Here's my problem again:
I am trying to inspect the position of an object after it has moved from position 1, to position 2.
I know N1, K1, and C (initial position). The object is moving along D perpendicularly to N2.
Is there any way to find it's final position at point 2?.
So... Miraculously the object knows to stop perpendicularly to line segment N2.
Post added info being your modus operandi !
Do we know if line segment D is parallel to line segment C ?
Yes they are parallel..and yes N2 is perpendicular.
K2 is the square route of C squared plus N2 squared.
So D would the square rout of N1 squared minus N2 squared.
Personally K1 is more challenging.
By the way it is the rules of the hypotenuse of a right angle triangle.
K1 is a given
There are only 3 critical lines in that problem C, N2, and N1.
From the value of those three lines you can determine the value of all the others.
However to determine the value of K1 if K1 was unknown you add the value of C to D squared to N1 squared and then get the square rout of their sum to give you the value of K1 making it a little more work.
There is extraneous data, if the triangles are right angled, as shown.
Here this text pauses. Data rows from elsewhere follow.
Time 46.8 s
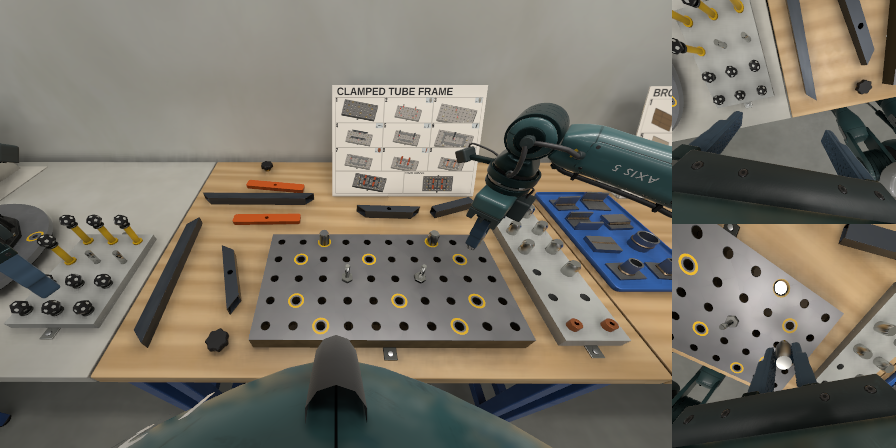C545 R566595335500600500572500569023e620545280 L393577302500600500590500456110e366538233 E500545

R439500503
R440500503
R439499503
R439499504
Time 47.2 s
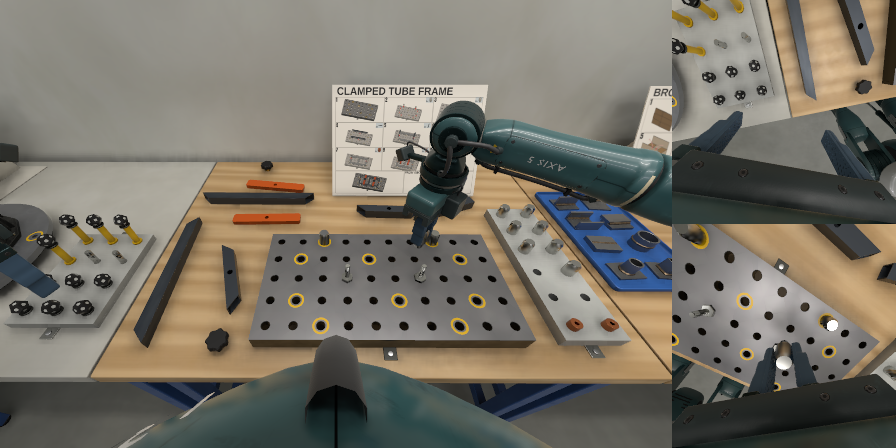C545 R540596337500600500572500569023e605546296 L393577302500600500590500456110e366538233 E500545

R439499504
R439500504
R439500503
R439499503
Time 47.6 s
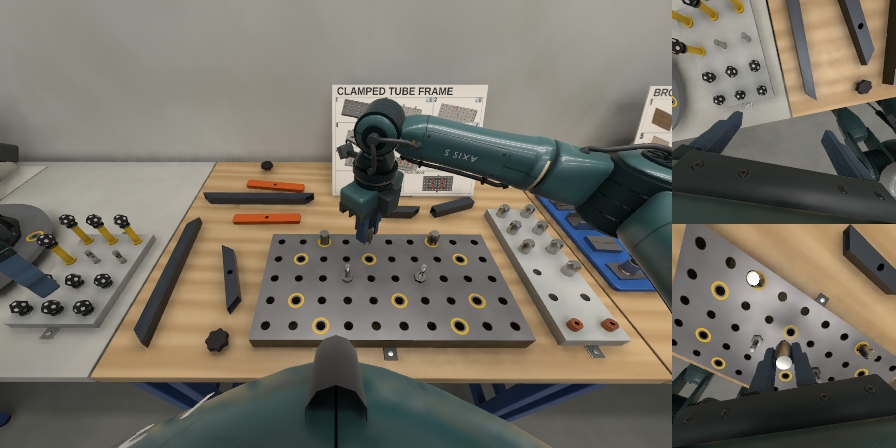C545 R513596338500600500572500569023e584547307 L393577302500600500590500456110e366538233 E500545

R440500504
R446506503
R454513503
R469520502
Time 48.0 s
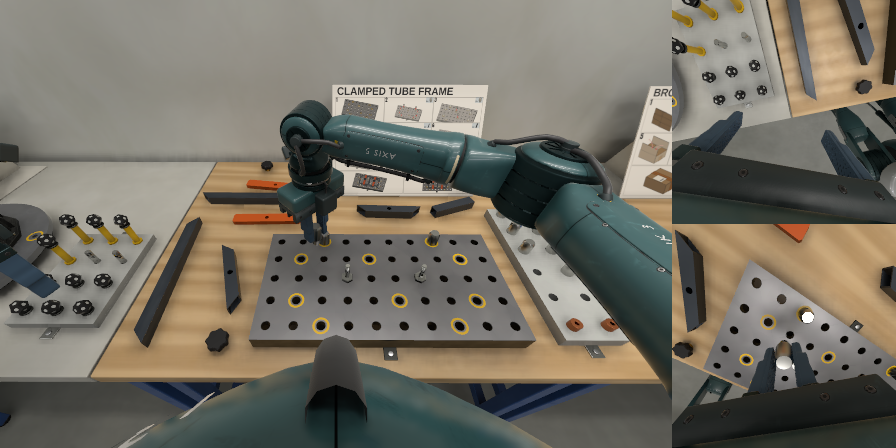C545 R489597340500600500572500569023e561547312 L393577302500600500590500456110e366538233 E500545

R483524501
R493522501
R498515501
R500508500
I have my doubts that they really are though.
Of course there is extraneous data it is there to teach you to look for what is important.
Then there is the fact the teacher is assumptive and they never consider factoring includes decimal places in a problem.
So when they ask you to factor 77 they forget to give you the determinator 4 to tell you it is 7X11 not 15.4X5 and after there mistake they say this one is more right than that one without an explanation of why.
If this answer is more right than that one it should be easy to explain why.
How can a student learn from a teacher when they are the screw up.
Darn now I got to check my files I can't remember if I have 5 or 8 degrees in mathematics.
If there are right angles in the relationships, things get simpler. What you are doing is the fundamental basis of surveying. Any basic book on the subject will probably help.
use a tape measure
Actually since the dark ages, if you knew C and N2, trigonometry could let you solve the rest (K2-K1-D & Yes-N1).
Or if you knew C the angle between K2 & C and the angle between C & N2 was a right 90' angle, you could figure out the rest, a necessary good thing to aim a trebuchet.
A triangle has three angles and three sides... If you know any three there is a group of trig tables that let you solve for the rest. Sine, Cosine, Arc and tangent.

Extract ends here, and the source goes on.